= Alice City =

Proposed underground suburb in Tokyo

Alice City was a concept proposal for an underground suburb in Tokyo, Japan, submitted by the Taisei Corporation in 1989. It was never built.

== Concept ==
The Alice City design was publicised in 1989. It would have been split into three primary sectors – Town Space, Office Space, and Infrastructure Space, accessed by underground railway from a hub, called the Alice Terminal, and was promoted as being the first in a potential chain of similar structures.

=== Town Space ===
The Town Space would have consisted of "verdant underground boulevards", free of traffic and containing shopping plazas, fitness centers, and theatres in addition to residences.

=== Office Space ===
The Office Space would have housed office buildings, hotels, parking lots, and expanded shops. "Solar domes" above office complexes would try to combat claustrophobia. Hotels and offices would be connected to the surface through the use of express elevators.
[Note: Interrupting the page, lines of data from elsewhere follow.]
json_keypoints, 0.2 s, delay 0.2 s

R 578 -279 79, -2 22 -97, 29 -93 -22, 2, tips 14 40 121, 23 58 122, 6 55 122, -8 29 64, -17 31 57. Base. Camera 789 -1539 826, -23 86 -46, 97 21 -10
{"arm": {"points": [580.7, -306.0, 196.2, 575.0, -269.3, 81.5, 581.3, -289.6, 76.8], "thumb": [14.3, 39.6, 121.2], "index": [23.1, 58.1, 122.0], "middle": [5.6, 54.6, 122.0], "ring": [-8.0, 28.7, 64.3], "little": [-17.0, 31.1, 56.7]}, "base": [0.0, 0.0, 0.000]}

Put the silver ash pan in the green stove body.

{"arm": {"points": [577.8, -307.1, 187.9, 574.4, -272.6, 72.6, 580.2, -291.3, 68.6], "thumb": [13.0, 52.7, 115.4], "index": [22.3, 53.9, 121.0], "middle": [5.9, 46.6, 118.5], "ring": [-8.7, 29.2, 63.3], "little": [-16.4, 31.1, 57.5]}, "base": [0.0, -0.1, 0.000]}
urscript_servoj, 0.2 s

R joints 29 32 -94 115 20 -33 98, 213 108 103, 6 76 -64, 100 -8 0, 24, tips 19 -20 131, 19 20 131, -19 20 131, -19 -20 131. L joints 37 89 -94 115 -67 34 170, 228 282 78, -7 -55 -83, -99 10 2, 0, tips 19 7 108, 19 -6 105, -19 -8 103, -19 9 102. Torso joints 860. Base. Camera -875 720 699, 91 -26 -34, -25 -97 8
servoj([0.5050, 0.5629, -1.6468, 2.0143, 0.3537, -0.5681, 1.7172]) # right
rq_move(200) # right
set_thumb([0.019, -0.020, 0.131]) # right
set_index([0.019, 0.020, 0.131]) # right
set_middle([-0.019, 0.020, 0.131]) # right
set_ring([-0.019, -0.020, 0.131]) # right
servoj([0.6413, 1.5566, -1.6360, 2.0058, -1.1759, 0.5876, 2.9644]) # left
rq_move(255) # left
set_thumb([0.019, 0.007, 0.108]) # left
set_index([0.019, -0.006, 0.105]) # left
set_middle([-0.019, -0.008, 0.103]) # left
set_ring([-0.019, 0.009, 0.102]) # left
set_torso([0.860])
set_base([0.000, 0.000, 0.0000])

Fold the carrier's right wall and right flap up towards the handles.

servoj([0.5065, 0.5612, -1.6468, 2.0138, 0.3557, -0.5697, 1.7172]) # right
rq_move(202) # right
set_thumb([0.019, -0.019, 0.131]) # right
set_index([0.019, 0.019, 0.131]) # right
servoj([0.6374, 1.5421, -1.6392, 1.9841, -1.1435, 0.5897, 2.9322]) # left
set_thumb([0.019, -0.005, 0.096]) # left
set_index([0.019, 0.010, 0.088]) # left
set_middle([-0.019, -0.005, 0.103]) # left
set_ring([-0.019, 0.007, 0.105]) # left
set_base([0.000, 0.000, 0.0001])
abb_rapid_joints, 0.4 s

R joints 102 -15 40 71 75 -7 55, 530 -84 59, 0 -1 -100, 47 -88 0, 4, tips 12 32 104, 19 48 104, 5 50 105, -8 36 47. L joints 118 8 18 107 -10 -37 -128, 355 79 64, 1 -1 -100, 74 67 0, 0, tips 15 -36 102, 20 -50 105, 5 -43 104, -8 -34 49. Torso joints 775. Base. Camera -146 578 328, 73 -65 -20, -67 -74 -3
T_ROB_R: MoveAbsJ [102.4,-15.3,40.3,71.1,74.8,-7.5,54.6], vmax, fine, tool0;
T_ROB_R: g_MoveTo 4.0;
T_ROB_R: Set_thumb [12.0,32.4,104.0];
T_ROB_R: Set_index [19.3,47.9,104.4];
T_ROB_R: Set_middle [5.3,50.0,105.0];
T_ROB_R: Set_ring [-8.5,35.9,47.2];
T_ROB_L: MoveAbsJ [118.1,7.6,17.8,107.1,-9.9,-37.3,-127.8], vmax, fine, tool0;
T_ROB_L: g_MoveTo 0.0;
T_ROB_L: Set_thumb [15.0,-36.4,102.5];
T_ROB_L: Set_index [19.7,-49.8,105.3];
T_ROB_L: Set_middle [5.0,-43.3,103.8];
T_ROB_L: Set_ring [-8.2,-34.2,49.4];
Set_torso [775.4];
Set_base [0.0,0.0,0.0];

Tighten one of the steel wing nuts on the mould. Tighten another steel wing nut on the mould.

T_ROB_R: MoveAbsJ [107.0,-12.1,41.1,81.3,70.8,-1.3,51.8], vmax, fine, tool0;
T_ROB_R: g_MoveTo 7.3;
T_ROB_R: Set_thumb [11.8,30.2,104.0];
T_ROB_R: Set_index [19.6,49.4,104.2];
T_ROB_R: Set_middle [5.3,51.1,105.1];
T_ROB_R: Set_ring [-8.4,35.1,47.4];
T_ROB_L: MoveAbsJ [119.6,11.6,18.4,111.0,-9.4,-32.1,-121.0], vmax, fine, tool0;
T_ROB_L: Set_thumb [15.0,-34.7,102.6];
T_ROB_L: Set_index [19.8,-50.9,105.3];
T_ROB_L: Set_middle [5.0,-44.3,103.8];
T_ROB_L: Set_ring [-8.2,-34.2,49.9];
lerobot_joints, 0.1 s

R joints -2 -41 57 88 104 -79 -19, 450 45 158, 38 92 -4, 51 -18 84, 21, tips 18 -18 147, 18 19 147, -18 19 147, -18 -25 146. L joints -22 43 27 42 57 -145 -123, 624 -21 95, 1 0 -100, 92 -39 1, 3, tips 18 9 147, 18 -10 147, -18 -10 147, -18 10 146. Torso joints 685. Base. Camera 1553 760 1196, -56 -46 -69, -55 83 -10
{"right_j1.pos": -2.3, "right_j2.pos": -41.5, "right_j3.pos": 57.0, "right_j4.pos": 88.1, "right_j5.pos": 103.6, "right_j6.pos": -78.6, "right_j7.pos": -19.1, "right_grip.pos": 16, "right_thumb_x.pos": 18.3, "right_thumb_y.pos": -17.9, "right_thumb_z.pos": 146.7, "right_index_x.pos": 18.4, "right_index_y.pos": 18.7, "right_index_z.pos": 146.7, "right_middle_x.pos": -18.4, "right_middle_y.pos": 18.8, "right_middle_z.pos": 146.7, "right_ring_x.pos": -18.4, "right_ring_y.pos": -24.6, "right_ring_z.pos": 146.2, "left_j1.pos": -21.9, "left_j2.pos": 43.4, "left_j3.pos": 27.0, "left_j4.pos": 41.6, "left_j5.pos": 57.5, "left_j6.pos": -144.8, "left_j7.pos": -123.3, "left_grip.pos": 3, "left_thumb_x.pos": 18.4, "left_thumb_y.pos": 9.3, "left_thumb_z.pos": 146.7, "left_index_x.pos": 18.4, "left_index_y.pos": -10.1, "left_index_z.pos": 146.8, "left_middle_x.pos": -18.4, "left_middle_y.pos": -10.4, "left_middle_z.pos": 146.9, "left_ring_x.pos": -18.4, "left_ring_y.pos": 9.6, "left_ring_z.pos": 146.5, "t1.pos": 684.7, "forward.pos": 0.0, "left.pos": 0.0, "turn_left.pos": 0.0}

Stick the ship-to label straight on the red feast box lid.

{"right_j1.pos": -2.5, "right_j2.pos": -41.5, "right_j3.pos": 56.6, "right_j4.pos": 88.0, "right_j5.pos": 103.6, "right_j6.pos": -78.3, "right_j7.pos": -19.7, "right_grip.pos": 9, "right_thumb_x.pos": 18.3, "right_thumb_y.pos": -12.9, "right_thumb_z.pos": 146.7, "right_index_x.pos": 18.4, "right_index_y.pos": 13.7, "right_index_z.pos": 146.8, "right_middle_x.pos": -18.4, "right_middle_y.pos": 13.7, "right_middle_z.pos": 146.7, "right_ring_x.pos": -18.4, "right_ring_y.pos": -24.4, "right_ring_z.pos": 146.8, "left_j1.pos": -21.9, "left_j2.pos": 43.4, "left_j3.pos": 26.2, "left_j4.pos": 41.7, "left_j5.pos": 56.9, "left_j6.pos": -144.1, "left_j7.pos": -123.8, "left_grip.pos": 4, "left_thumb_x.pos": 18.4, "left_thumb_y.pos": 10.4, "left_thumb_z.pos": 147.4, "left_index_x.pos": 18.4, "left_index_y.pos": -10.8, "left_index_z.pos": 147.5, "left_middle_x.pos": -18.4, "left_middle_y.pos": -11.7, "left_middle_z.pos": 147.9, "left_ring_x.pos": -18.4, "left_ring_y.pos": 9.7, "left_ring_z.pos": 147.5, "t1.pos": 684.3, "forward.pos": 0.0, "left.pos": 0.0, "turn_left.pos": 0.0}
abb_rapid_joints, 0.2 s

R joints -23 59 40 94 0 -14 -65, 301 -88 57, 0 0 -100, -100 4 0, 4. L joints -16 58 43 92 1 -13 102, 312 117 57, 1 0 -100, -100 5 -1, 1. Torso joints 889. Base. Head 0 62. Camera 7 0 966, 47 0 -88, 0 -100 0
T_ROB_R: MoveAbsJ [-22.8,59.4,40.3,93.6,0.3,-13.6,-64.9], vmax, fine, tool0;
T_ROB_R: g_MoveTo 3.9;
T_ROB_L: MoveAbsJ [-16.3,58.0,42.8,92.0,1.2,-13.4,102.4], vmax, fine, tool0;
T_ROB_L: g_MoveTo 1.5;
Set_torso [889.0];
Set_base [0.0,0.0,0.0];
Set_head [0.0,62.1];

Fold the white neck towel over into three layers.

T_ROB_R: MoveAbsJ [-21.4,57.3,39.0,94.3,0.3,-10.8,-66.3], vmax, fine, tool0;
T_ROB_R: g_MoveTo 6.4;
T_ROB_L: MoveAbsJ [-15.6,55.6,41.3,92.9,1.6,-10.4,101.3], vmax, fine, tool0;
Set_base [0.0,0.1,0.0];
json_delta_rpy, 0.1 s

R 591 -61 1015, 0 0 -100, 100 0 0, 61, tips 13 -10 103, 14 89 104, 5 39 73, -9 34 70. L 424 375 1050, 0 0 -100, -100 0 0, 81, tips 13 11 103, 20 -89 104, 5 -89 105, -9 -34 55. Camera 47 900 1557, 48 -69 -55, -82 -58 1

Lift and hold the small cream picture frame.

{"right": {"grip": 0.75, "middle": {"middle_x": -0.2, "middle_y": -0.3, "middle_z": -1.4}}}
=== Infrastructure Space ===
The Infrastructure Space would handle utilities, such as power generation, heating, and sewage treatment.

=== Alice Terminal ===
The hub of the city, Alice Terminal, would have been topped by a 120-meter wide clear dome, 180 meters below the ground. Several railway links would lead out from the terminal to other complexes, and the terminal itself would be landscaped with parks and green space, as well as containing medical facilities, shopping centers, and other amenities for convenience.

== Advantages ==
Many advantages were cited for the plan, primarily the fact that moving infrastructure—primarily industry, offices, and shops—underground would free up large amounts of space above ground for redevelopment into parks and green space. The effects of earthquakes would also be greatly reduced underground, diminishing to 1/3 to 1/7 their original levels at only 30 meters below ground. The need for heating would also be diminished, due to temperatures underground holding at a stable 13–15 C.

== Disadvantages ==
A primary issue in development of underground cities is that, in the event of a fire or similar disaster, it would be difficult if not impossible to evacuate everyone inside, requiring the construction of separate areas with independent supplies of power and air. Issues of land ownership also hampered the development of Alice City due to Japanese law regarding bodies owning properties above and below ground at the same time.